The irreducibility of $X^3-X^2+1$ over $\mathbb{F}_9[X]$ 
Let $K$ be the field with $9$ elements. I am asked to study the irreducibility of the polynomial $f:=X^3-X^2+1$ over $K[X]$.

I proceeded as follows. $\mathbb{Z}[i]/3\mathbb{Z}[i]$ is a field with $9$ elements, so $K\cong \mathbb{Z}[i]/3\mathbb{Z}[i]$. If $\phi$ is an isomorphism from $K$ to $\mathbb{Z}[i]/3\mathbb{Z}[i]$, then we may construct a ring homomorphism $\overline{\phi}: K[X] \to (\mathbb{Z}[i]/3\mathbb{Z}[i])[X]$ such that $\overline{\phi}(X)=X$ and $\overline{\phi}(a)=\phi(a)$ for any $a \in K$ via the universal property of the polynomial ring . It is pretty straightforward to show that $\overline{\phi}$ is an isomorphism.

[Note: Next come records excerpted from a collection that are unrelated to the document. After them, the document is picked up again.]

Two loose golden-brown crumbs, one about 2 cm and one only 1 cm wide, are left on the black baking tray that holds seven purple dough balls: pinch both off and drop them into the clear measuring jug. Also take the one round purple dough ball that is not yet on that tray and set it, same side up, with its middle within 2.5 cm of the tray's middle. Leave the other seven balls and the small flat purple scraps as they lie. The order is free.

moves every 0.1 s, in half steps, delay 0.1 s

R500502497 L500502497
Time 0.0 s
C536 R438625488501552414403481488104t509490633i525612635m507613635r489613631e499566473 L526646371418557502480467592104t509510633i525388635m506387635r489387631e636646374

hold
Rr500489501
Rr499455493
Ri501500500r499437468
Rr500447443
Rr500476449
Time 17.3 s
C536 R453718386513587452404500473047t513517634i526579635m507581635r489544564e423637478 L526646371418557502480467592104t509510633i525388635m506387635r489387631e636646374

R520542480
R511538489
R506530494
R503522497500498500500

Since $\overline{\phi}(f)=X^3-X^2+\hat{1}$ and $X^3-X^2+\hat{1}$ is irreducible over $(\mathbb{Z}[i]/3\mathbb{Z}[i])[X]$ (it has no roots in $\mathbb{Z}[i]/3\mathbb{Z}[i]$), it follows that $f$ is irreducible over $K[X]$: if it were reducible, we would have $f=gh$ for some nonconstant polynomials $g, h \in K[X]$. This would imply that $\overline{\phi}(f)=\overline{\phi}(g)\overline{\phi}(h)$, so since our $\overline{\phi}$ obviously preserves degree, we would get that $X^3-X^2+\hat{1}$ is reducible over $(\mathbb{Z}[i]/3\mathbb{Z}[i])[X]$, which would be a contradiction.
I would like to know if my solution is correct or if I am missing something.
 A: Suppose it is reducibile over $\mathbb{F}_9[X]$. Then exists such $a\in \mathbb{F}_9$  that: $a^3=a^2-1;\;(*)$. Clearly $a^9=a$ and $a\ne 0$. So we have \begin{align}
    (a^2-1)^3 =a&\implies a^6-3a^4+3a^2-a=1\\ 
&\implies a^4-3a^3+a^2+2a=0\\
&\implies 2a^2=a+1\\
&\implies a^2 = a+2\\
&\implies a=-3\\
(*)&\implies 0=-1\\
\end{align}
A contradiction.
A: Your solution is ok. If a polynomial factors over some field, its homomorphic image surely factors over the isomorphic image of the field.

The taxing part in your solution was to check that the polynomial has no zeros in that field of nine elements. I mean, it was taxing, if you plugged in all the nine elements. A trick to get around that would be to observe that an element $a$ of $K$ is a root of either a linear polynomial or a quadratic polynomial $g(x)$ with coefficients of $f(x)$ in $\Bbb{Z}/3\Bbb{Z}$. All depending on whether $a$ is in the prime field or not (ask, if you don't know how to prove this).
Consequently $g(x)$ must be a factor of $f(x)$. Hence $f(x)=g(x)h(x)$, but this time with both $g(x)$ and $h(x)$ with coefficients in the prime field. One of the factors, $g$ or $h$, is linear. Hence has a zero in the prime field. Hence so does $f$. A contradiction.